Wednesday, January 02, 2013

That Bad Ceiling Feeling by Krugman
So, why am I feeling so despondent, and why do so many other progressives, like Noam Scheiber, feel the same? Because of the way Obama negotiated. He gave every indication of being more or less desperate to cut a deal before the year ended — even though going over the fiscal cliff was not at all a drop-dead moment, since we could have gone weeks or months without much real economic damage. 
Now, given his evident antsiness to cut a deal in this case, how credible is his promise to hang tough over the debt ceiling, which is a much brighter red line? He may say that he absolutely, positively won’t negotiate over the ceiling — but nothing in his past behavior makes that believable. 
Maybe this time will be different. Maybe the Treasury is secretly preparing to invoke the 14th amendment, or issue a trillion-dollar platinum coin, or direct that the whole budget gap be taken out of spending dear to Republicans. But I have to say that I now expect Obama to cave on the ceiling; and so, of course, do the Republicans, which means that the crisis is going to happen. 
The only thing that might save this situation is the fact that Obama has to be aware just how much is now riding on his willingness to finally stand up for his side; if he doesn’t, nobody will ever trust him again, and he will go down in history as the wimp who threw it all away. 
But even that may not be enough. I guess we’ll see.
House and Senate Democrats have to say no to cuts in Social Security and raising the eligibility age of Medicare.

Maybe in two months the economy will be in a better place so the threats by the nihilistic Republicans will be less threatening.

So, Krugman, Baker, Sheiber and Tim Duy believe Obama will cave. Commenters Cawley, Kervick etc. KNOW he will.

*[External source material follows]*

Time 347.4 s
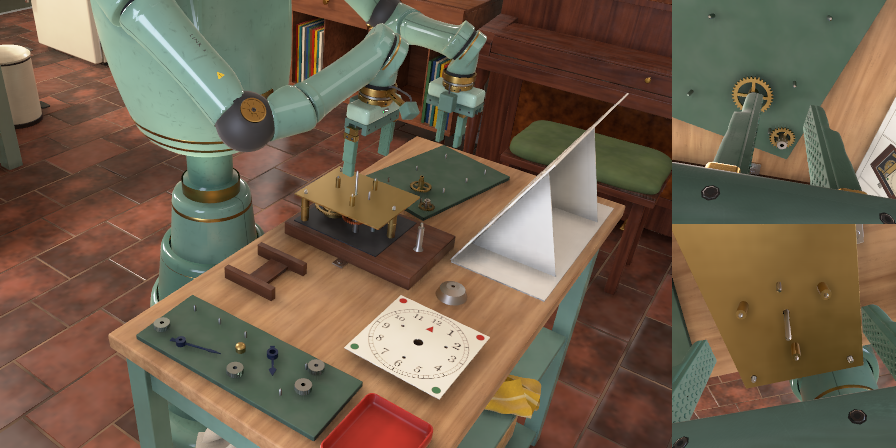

My guess is that they they will follow the usual clown show routine per Scheiber:
For Democrats, the optimistic take-away is that the two parties set up a mechanism for getting deals done, which is roughly as follows: First, the White House works out a compromise with Mitch McConnell, which passes the Senate with a bipartisan super-majority. This effectively isolates the House GOP and tells John Boehner the game is up. Boehner then lets his conservative members kvetch at length about McConnell’s treachery and the cosmic unfairness of it all. But eventually he brings up the compromise for a vote, and it passes with several dozen Republicans and a majority of Democrats.

Suffice it to say, the process is messy and full of anxious last-minute lurches in either direction. But it ultimately gets the job done. We could do worse than running the same playbook when we’re on the clock again in March.